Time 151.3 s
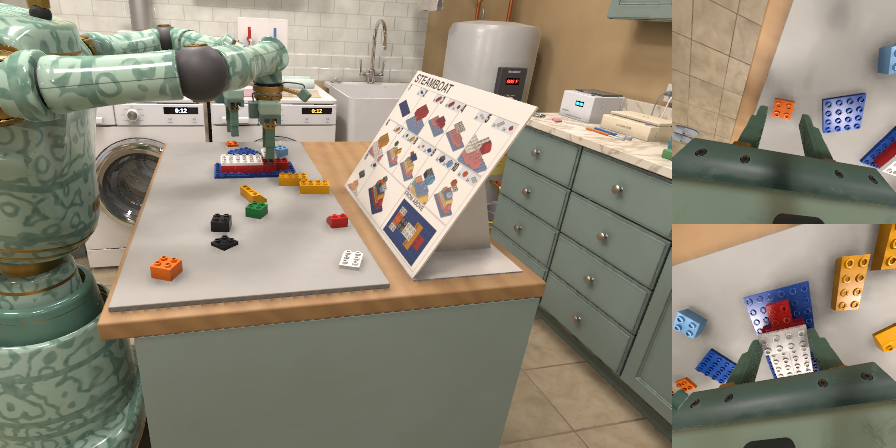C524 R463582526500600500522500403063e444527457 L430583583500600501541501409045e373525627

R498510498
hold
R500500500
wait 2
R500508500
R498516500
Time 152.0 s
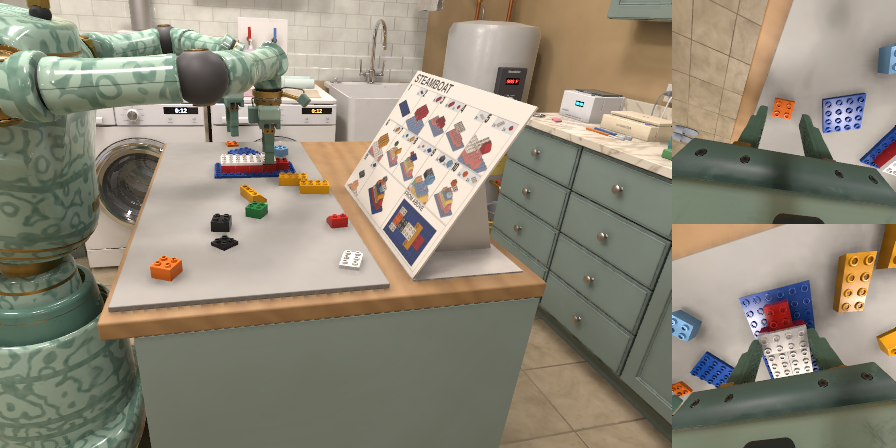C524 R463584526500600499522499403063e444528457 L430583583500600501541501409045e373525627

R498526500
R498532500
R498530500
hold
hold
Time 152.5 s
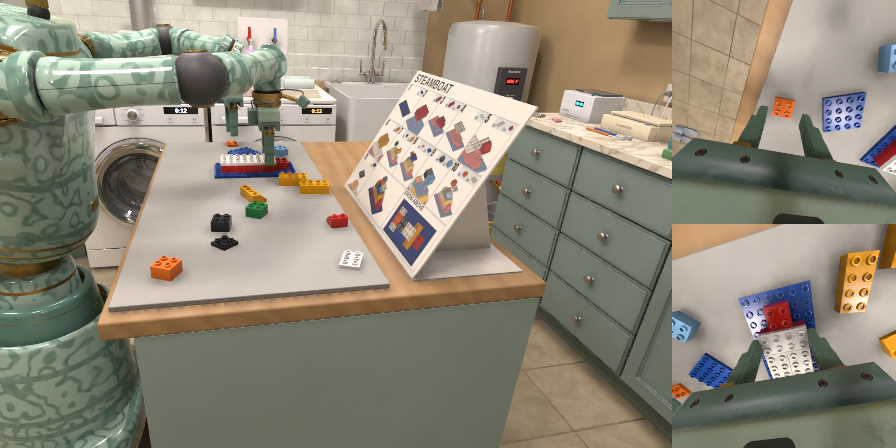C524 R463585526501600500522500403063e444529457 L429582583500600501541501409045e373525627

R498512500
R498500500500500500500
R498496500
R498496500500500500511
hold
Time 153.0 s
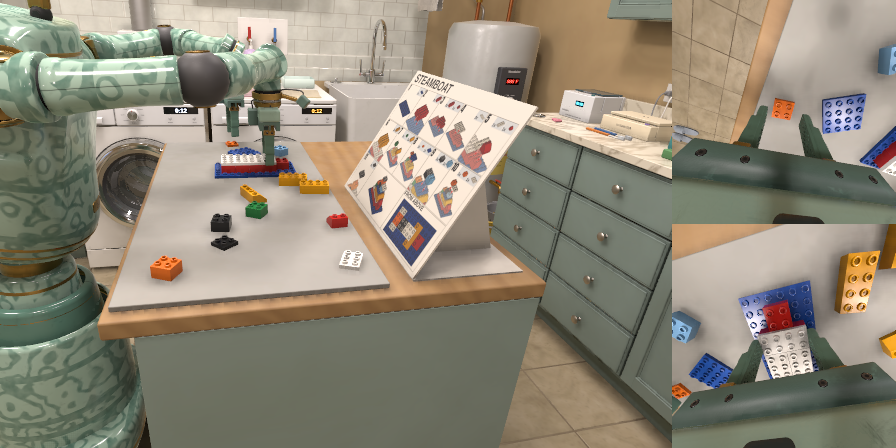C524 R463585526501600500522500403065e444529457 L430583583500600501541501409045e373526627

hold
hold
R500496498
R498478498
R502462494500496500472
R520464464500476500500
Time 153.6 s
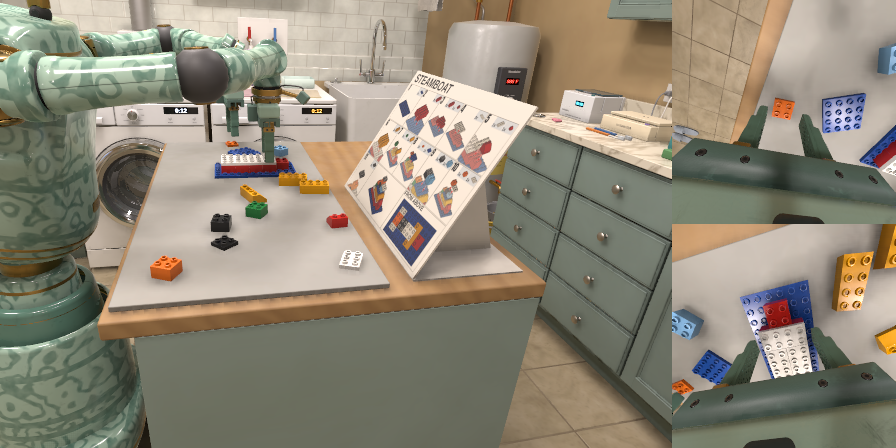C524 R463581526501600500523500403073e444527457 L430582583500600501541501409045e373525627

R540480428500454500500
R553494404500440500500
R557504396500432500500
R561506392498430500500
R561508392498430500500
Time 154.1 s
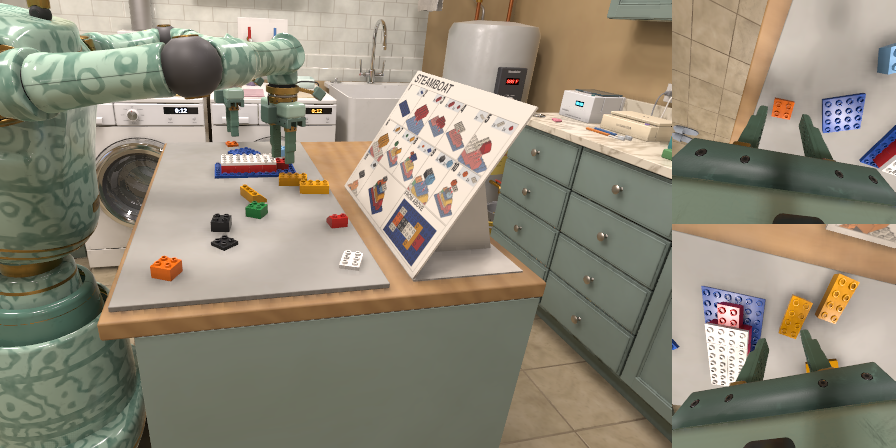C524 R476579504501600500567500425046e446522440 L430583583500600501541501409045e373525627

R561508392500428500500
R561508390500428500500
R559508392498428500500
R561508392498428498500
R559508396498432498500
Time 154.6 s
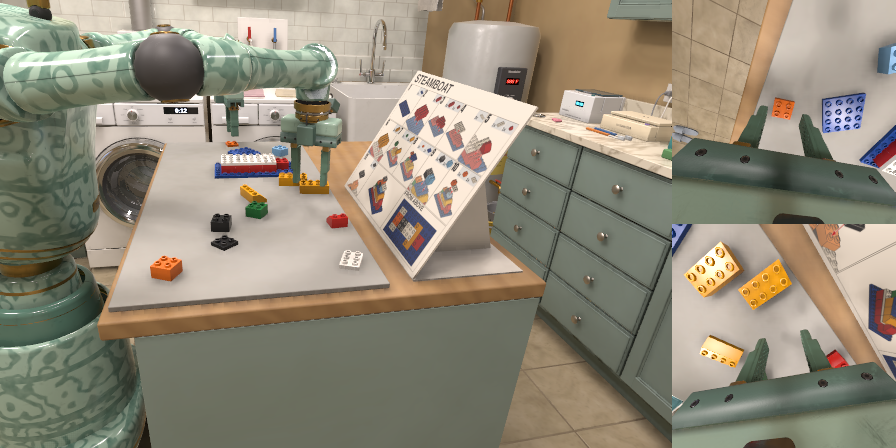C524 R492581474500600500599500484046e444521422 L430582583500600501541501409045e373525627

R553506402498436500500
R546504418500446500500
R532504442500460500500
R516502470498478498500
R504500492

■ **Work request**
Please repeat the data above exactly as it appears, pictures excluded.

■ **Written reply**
Time 151.3 s
C524 R463582526500600500522500403063e444527457 L430583583500600501541501409045e373525627

R498510498
hold
R500500500
wait 2
R500508500
R498516500
Time 152.0 s
C524 R463584526500600499522499403063e444528457 L430583583500600501541501409045e373525627

R498526500
R498532500
R498530500
hold
hold
Time 152.5 s
C524 R463585526501600500522500403063e444529457 L429582583500600501541501409045e373525627

R498512500
R498500500500500500500
R498496500
R498496500500500500511
hold
Time 153.0 s
C524 R463585526501600500522500403065e444529457 L430583583500600501541501409045e373526627

hold
hold
R500496498
R498478498
R502462494500496500472
R520464464500476500500
Time 153.6 s
C524 R463581526501600500523500403073e444527457 L430582583500600501541501409045e373525627

R540480428500454500500
R553494404500440500500
R557504396500432500500
R561506392498430500500
R561508392498430500500
Time 154.1 s
C524 R476579504501600500567500425046e446522440 L430583583500600501541501409045e373525627

R561508392500428500500
R561508390500428500500
R559508392498428500500
R561508392498428498500
R559508396498432498500
Time 154.6 s
C524 R492581474500600500599500484046e444521422 L430582583500600501541501409045e373525627

R553506402498436500500
R546504418500446500500
R532504442500460500500
R516502470498478498500
R504500492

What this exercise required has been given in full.